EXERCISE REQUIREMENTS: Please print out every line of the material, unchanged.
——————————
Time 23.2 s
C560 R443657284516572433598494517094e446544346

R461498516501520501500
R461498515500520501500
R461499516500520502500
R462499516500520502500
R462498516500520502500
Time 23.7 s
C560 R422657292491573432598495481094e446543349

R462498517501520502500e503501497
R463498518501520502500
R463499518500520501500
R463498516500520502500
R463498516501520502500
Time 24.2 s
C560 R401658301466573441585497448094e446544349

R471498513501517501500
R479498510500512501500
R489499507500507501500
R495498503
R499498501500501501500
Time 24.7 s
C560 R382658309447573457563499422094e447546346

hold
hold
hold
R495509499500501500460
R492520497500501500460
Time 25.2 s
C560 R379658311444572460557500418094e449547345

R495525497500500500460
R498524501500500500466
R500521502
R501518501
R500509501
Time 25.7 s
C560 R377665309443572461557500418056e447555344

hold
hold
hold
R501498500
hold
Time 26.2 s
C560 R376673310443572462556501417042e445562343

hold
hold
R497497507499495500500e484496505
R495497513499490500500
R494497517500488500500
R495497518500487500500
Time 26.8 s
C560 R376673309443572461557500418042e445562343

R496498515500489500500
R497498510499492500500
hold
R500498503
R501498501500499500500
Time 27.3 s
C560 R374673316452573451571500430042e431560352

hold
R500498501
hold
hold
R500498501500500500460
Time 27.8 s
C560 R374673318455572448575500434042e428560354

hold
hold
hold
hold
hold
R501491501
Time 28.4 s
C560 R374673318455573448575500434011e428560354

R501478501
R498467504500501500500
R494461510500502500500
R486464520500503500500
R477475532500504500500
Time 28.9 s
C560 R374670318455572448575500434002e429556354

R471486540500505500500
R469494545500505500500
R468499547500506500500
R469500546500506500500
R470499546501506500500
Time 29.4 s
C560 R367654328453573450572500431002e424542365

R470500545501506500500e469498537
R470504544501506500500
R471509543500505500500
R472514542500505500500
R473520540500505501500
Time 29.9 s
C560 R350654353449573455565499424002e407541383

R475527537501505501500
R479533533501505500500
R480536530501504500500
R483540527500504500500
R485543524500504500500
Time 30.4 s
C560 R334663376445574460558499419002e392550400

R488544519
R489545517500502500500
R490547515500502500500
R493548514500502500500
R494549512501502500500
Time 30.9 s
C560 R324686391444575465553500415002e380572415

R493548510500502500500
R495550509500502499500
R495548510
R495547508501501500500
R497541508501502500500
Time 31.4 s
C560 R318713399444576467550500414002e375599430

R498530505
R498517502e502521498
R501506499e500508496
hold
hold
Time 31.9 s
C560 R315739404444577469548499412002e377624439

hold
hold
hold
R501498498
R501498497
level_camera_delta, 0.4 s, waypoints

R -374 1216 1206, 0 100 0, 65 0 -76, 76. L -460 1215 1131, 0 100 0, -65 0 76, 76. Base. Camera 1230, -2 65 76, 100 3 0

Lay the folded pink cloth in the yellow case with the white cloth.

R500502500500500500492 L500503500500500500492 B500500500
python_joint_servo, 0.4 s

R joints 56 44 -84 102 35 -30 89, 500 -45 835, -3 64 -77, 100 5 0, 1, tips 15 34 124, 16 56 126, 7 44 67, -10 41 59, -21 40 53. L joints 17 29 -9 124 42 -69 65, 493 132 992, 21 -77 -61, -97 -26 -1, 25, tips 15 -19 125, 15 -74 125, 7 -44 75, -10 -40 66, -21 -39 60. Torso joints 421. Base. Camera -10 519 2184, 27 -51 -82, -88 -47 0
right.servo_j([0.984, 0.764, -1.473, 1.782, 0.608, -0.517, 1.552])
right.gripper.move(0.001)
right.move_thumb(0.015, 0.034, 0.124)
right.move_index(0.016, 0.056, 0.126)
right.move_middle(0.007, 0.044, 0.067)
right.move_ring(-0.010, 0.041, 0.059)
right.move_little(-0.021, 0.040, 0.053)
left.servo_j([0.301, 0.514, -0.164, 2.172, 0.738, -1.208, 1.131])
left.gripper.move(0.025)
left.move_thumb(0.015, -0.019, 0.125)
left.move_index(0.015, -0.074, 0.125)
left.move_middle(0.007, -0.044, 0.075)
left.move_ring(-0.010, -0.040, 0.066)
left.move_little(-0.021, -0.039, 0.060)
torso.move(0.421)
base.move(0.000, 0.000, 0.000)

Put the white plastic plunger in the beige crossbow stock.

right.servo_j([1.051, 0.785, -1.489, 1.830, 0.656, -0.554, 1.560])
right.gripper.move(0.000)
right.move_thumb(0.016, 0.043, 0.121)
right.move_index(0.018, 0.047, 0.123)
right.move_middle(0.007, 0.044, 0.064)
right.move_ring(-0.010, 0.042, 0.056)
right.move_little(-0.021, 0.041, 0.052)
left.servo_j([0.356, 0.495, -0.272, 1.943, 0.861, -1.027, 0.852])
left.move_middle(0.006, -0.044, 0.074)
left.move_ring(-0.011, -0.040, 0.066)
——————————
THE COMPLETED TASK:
Time 23.2 s
C560 R443657284516572433598494517094e446544346

R461498516501520501500
R461498515500520501500
R461499516500520502500
R462499516500520502500
R462498516500520502500
Time 23.7 s
C560 R422657292491573432598495481094e446543349

R462498517501520502500e503501497
R463498518501520502500
R463499518500520501500
R463498516500520502500
R463498516501520502500
Time 24.2 s
C560 R401658301466573441585497448094e446544349

R471498513501517501500
R479498510500512501500
R489499507500507501500
R495498503
R499498501500501501500
Time 24.7 s
C560 R382658309447573457563499422094e447546346

hold
hold
hold
R495509499500501500460
R492520497500501500460
Time 25.2 s
C560 R379658311444572460557500418094e449547345

R495525497500500500460
R498524501500500500466
R500521502
R501518501
R500509501
Time 25.7 s
C560 R377665309443572461557500418056e447555344

hold
hold
hold
R501498500
hold
Time 26.2 s
C560 R376673310443572462556501417042e445562343

hold
hold
R497497507499495500500e484496505
R495497513499490500500
R494497517500488500500
R495497518500487500500
Time 26.8 s
C560 R376673309443572461557500418042e445562343

R496498515500489500500
R497498510499492500500
hold
R500498503
R501498501500499500500
Time 27.3 s
C560 R374673316452573451571500430042e431560352

hold
R500498501
hold
hold
R500498501500500500460
Time 27.8 s
C560 R374673318455572448575500434042e428560354

hold
hold
hold
hold
hold
R501491501
Time 28.4 s
C560 R374673318455573448575500434011e428560354

R501478501
R498467504500501500500
R494461510500502500500
R486464520500503500500
R477475532500504500500
Time 28.9 s
C560 R374670318455572448575500434002e429556354

R471486540500505500500
R469494545500505500500
R468499547500506500500
R469500546500506500500
R470499546501506500500
Time 29.4 s
C560 R367654328453573450572500431002e424542365

R470500545501506500500e469498537
R470504544501506500500
R471509543500505500500
R472514542500505500500
R473520540500505501500
Time 29.9 s
C560 R350654353449573455565499424002e407541383

R475527537501505501500
R479533533501505500500
R480536530501504500500
R483540527500504500500
R485543524500504500500
Time 30.4 s
C560 R334663376445574460558499419002e392550400

R488544519
R489545517500502500500
R490547515500502500500
R493548514500502500500
R494549512501502500500
Time 30.9 s
C560 R324686391444575465553500415002e380572415

R493548510500502500500
R495550509500502499500
R495548510
R495547508501501500500
R497541508501502500500
Time 31.4 s
C560 R318713399444576467550500414002e375599430

R498530505
R498517502e502521498
R501506499e500508496
hold
hold
Time 31.9 s
C560 R315739404444577469548499412002e377624439

hold
hold
hold
R501498498
R501498497
level_camera_delta, 0.4 s, waypoints

R -374 1216 1206, 0 100 0, 65 0 -76, 76. L -460 1215 1131, 0 100 0, -65 0 76, 76. Base. Camera 1230, -2 65 76, 100 3 0

Lay the folded pink cloth in the yellow case with the white cloth.

R500502500500500500492 L500503500500500500492 B500500500
python_joint_servo, 0.4 s

R joints 56 44 -84 102 35 -30 89, 500 -45 835, -3 64 -77, 100 5 0, 1, tips 15 34 124, 16 56 126, 7 44 67, -10 41 59, -21 40 53. L joints 17 29 -9 124 42 -69 65, 493 132 992, 21 -77 -61, -97 -26 -1, 25, tips 15 -19 125, 15 -74 125, 7 -44 75, -10 -40 66, -21 -39 60. Torso joints 421. Base. Camera -10 519 2184, 27 -51 -82, -88 -47 0
right.servo_j([0.984, 0.764, -1.473, 1.782, 0.608, -0.517, 1.552])
right.gripper.move(0.001)
right.move_thumb(0.015, 0.034, 0.124)
right.move_index(0.016, 0.056, 0.126)
right.move_middle(0.007, 0.044, 0.067)
right.move_ring(-0.010, 0.041, 0.059)
right.move_little(-0.021, 0.040, 0.053)
left.servo_j([0.301, 0.514, -0.164, 2.172, 0.738, -1.208, 1.131])
left.gripper.move(0.025)
left.move_thumb(0.015, -0.019, 0.125)
left.move_index(0.015, -0.074, 0.125)
left.move_middle(0.007, -0.044, 0.075)
left.move_ring(-0.010, -0.040, 0.066)
left.move_little(-0.021, -0.039, 0.060)
torso.move(0.421)
base.move(0.000, 0.000, 0.000)

Put the white plastic plunger in the beige crossbow stock.

right.servo_j([1.051, 0.785, -1.489, 1.830, 0.656, -0.554, 1.560])
right.gripper.move(0.000)
right.move_thumb(0.016, 0.043, 0.121)
right.move_index(0.018, 0.047, 0.123)
right.move_middle(0.007, 0.044, 0.064)
right.move_ring(-0.010, 0.042, 0.056)
right.move_little(-0.021, 0.041, 0.052)
left.servo_j([0.356, 0.495, -0.272, 1.943, 0.861, -1.027, 0.852])
left.move_middle(0.006, -0.044, 0.074)
left.move_ring(-0.011, -0.040, 0.066)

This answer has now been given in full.